Уездная власть наконец удостоила милостивого внимания, признала учителя. Даже с тихим бешенством сказала:
— Мое почтение. М-мда-с… Не суйтесь не в свое дело. С большевиками под ручку гуляете?
— В обнимку, — отвечал вызывающе Григорий Евгеньевич.
Помолчав, власть буркнула:
— Усадьба — не выход. Всем угодий не хватит. По решению Учредительного собрания нуждающихся крестьян наделят землей за счет казенных и удельных владений.

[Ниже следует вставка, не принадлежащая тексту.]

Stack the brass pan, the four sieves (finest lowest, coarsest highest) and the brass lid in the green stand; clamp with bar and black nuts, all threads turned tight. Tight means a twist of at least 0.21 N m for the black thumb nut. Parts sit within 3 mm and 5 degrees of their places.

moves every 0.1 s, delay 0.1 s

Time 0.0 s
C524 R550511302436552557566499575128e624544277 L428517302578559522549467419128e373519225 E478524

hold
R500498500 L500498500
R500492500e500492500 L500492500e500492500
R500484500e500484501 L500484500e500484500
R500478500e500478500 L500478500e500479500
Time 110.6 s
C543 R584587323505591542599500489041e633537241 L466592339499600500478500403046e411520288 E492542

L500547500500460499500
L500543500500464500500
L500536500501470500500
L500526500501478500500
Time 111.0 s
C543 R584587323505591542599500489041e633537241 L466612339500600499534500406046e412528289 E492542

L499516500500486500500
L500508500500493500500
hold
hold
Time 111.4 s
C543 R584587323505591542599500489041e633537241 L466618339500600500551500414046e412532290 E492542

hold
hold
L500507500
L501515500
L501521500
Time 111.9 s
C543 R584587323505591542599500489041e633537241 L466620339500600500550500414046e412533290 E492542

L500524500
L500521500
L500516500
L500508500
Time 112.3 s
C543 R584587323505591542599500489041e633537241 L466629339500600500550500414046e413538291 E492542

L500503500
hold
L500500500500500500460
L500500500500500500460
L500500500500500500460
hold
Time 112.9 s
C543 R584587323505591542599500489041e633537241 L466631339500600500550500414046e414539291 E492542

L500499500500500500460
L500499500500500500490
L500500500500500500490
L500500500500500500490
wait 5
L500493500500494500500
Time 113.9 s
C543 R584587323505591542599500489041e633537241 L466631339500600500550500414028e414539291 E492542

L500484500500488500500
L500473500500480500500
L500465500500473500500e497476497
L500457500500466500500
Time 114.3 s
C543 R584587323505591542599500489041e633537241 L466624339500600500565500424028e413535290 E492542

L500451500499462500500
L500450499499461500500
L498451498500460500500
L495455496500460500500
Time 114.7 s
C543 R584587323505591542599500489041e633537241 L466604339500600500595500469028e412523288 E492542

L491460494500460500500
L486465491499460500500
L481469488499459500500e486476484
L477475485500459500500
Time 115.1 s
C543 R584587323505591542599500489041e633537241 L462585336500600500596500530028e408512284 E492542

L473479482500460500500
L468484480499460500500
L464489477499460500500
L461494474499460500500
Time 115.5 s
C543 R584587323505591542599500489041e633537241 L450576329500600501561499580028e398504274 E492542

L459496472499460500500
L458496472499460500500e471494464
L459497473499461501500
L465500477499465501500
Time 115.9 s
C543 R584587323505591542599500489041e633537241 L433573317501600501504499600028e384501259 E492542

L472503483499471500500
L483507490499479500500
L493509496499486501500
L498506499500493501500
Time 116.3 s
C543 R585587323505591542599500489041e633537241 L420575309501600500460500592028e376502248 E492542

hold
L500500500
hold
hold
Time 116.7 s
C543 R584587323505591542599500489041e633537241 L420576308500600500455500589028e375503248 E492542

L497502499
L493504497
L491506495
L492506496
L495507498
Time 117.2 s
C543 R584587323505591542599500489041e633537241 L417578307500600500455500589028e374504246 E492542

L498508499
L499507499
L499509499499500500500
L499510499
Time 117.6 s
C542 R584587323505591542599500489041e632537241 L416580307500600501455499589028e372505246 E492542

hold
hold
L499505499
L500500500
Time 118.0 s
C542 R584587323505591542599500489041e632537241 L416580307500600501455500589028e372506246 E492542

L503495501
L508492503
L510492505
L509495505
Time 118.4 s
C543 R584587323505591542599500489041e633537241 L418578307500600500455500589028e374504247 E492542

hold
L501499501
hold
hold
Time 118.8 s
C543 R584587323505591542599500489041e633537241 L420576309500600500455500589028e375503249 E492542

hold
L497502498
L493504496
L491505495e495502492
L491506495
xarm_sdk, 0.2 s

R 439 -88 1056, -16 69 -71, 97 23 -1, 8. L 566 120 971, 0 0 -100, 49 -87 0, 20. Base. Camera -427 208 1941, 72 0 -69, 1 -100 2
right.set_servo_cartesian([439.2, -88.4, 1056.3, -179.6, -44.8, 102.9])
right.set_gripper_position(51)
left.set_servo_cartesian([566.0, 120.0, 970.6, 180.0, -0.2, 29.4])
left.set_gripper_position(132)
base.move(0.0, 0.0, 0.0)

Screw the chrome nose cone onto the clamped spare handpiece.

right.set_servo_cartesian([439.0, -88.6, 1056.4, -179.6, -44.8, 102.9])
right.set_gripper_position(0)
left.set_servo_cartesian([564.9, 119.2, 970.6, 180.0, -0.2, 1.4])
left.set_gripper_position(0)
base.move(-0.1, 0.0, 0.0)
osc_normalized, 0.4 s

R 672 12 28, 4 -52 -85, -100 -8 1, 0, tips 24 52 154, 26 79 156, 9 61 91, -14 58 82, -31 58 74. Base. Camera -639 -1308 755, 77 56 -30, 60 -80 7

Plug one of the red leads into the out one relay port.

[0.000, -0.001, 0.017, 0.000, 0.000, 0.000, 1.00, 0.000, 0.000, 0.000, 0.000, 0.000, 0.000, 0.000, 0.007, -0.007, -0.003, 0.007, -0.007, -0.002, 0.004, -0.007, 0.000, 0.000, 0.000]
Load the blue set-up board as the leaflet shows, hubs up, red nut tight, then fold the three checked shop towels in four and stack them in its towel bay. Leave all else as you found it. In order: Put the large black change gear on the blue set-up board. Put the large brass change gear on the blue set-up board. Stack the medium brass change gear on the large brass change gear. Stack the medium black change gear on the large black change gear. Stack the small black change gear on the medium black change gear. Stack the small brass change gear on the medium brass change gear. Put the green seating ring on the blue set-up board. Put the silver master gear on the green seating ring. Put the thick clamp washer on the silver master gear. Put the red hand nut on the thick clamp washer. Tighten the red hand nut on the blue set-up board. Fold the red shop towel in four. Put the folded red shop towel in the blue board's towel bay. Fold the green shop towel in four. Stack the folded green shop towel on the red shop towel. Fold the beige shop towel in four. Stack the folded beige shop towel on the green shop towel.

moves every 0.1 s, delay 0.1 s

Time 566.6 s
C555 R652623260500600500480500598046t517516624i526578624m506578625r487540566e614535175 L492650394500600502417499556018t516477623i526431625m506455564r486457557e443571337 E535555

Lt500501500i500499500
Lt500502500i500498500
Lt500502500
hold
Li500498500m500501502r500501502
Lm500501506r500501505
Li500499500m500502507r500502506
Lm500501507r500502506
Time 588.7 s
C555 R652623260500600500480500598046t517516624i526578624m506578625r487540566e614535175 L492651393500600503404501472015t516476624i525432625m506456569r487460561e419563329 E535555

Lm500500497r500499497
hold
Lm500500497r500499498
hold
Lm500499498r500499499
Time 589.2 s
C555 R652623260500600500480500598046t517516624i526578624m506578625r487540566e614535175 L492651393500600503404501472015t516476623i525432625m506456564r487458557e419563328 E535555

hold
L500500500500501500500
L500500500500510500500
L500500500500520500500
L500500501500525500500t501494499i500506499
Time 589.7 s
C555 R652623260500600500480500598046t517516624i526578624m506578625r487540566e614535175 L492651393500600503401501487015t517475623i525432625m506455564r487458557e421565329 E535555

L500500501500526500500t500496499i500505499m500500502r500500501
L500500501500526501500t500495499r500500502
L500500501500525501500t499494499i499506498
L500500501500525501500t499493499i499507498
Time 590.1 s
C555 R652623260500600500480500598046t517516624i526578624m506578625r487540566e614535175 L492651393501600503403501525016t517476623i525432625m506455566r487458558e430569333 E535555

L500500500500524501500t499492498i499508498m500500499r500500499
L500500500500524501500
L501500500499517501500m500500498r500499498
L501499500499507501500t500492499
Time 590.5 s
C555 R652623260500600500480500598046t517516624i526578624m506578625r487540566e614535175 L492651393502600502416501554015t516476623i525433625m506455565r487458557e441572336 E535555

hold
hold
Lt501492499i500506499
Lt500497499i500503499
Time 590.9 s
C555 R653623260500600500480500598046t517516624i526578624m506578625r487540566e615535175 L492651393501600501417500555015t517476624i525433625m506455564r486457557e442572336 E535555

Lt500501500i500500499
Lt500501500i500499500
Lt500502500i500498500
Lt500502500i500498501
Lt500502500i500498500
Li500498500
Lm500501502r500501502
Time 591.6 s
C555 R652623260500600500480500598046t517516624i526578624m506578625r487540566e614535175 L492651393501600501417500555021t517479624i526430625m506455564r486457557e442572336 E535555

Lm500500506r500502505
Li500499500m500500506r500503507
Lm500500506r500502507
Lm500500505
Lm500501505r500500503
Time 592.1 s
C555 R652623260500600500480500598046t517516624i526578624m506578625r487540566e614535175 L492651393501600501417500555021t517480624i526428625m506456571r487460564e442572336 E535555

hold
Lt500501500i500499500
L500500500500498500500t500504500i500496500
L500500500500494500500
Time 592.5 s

— Верно. Глядишь, папенькино-то именьице и уцелеет… Нет, господин уездный комиссар, казенные земли от нас никуда не денутся, не уйдут, — сказал резко, что из винтовки выстрелил, Матвей Сибиряк. — Сперва возьмем земельку, которая поближе.
Куриное распетушье подскочило. Шляпа поднялась у Льва Михайловича воинственным соломенным гребнем и упала, повисла на кудрях.
— Мужички, вы же по натуг’е — собственники, — бархатно закартавил аптекарь. — Что же вы пг’отив себя выступаете? Смешно! Неужели не понимаете: я — это уже собственность.
— Извиняюсь. Я — это уже человек! — строго, по-ученому, по-книжному живо отозвался дяденька Никита Аладьин.
Одобрительный шелест пробежал ветерком по лужайке. Не все, конечно, как и ребята, поняли, о чем спор. Но больно приятно слышать, когда толкуют о людях с уважением.